4. Emergency Department Visits by Patients with Mental Health Disorders — North Carolina, 2008–2010
Judith E. Tintinalli, MD, MS
Professor, Department of Emergency Medicine
919-843-1400
jet@med.unc.edu
Of all emergency department (ED) visits in North Carolina from 2008-2010, nearly 1 in 10 visits were made by patients with underlying mental health disorders. ED visits by patients with mental health disorders increased by 18 percent, nearly four times the increase in the total number of ED visits in the state. Most of the ED visits (62 percent) were by patients with underlying stress, anxiety, or depression. Almost one-third of ED visits by those with underlying mental health disorders resulted in hospital admission, twice as many as those without underlying mental health disorders. Those 65 years and older had the highest rates of stress, anxiety, depression, schizophrenia, and dementia compared to all other age groups, and one of every two elders with an underlying mental health disorder was admitted to the hospital. Mental health disorders are a serious public health problem, and patients with mental health disorders are visiting the ED in growing numbers. Tracking ED visits by patients with underlying mental health problems is an important measure of the success of community health care systems. In North Carolina, the proportion of ED visits by those with underlying mental health disorders increased from 2008-2010, especially for those with disorders such as stress, anxiety, and depression. These disorders are better treated in community settings, and not in the ED. The elderly are especially vulnerable, have the highest overall rates of mental health disorders compared to any other age group, and often require complex care that must be integrated across different medical specialties. EDs need the resources to care for patients with mental health disorders. EDs should also be well integrated into the system of community health care in order to provide alternatives to hospital admission and to serve as the first step for outpatient care.

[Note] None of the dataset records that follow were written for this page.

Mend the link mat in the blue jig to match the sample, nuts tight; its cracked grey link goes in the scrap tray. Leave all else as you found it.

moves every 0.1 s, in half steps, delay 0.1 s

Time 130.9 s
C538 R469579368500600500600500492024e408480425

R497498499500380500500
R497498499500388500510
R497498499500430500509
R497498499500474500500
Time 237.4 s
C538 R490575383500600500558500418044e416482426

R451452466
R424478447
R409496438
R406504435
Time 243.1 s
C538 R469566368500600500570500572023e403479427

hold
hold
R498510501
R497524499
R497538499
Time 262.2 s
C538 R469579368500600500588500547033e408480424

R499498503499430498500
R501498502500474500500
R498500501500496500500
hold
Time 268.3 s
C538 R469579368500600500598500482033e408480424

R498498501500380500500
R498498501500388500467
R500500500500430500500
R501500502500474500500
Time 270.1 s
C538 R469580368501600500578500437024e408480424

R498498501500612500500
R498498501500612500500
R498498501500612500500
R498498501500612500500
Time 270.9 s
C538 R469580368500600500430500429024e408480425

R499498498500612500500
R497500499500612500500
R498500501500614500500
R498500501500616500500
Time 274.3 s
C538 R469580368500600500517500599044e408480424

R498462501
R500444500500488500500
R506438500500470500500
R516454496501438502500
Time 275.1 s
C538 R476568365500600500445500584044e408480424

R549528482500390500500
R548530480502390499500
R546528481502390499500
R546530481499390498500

5. Influenza Activity — United States, 2012–13 Season, and Composition of the 2013–14 Influenza Vaccine
CDC Media Relations
404-639-3286
During the 2012–13 , influenza A(H3) viruses predominated in the United States overall during the influenza season, followed by influenza B viruses, while pH1N1 viruses were identified rarely. Compared with recent influenza seasons, this season began earlier, and also had a higher percentage of outpatient visits for influenza-like illness, higher rates of hospitalizations, and more deaths attributed to pneumonia and influenza. The age group with the highest hospitalization rate were among people 65 years and older , accounting for more than half of all reported influenza-associated hospitalizations. The 2012–13 influenza season began early, and was relatively more severe than recent influenza seasons, particularly for people 65 years and older. This season is an example of the serious public health toll that influenza can take, and underscores the importance of influenza vaccination and treatment.